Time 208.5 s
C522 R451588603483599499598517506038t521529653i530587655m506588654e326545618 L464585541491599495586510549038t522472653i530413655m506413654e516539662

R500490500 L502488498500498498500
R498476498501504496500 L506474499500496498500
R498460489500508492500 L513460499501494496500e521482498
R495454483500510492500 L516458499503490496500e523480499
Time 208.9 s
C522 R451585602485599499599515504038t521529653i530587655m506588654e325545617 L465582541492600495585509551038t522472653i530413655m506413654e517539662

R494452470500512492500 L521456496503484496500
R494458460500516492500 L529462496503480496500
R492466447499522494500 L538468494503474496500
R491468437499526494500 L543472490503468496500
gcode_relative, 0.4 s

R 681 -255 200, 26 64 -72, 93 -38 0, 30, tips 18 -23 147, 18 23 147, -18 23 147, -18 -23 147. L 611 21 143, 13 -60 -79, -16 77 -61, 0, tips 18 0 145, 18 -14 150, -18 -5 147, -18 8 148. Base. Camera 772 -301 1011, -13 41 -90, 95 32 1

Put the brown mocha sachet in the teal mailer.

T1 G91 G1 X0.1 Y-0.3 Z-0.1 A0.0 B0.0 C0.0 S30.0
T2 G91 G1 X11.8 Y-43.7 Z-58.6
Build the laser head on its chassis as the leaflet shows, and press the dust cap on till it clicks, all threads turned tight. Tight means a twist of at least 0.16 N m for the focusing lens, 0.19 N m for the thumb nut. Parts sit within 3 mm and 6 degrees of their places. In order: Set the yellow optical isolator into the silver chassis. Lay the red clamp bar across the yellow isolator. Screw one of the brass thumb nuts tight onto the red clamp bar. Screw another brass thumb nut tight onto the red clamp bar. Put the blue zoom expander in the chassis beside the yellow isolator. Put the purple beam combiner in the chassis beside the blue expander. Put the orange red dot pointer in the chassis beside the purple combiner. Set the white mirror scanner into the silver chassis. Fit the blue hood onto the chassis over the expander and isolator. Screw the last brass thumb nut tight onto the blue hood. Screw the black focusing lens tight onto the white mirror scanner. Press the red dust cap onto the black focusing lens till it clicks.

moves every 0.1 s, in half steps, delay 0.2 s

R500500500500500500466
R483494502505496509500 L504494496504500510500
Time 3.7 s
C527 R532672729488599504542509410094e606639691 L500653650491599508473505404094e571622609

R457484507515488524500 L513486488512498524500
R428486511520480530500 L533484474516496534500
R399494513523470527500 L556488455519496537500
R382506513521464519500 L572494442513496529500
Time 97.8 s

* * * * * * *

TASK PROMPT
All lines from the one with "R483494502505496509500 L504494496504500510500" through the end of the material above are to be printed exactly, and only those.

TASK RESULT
R483494502505496509500 L504494496504500510500
Time 3.7 s
C527 R532672729488599504542509410094e606639691 L500653650491599508473505404094e571622609

R457484507515488524500 L513486488512498524500
R428486511520480530500 L533484474516496534500
R399494513523470527500 L556488455519496537500
R382506513521464519500 L572494442513496529500
Time 97.8 s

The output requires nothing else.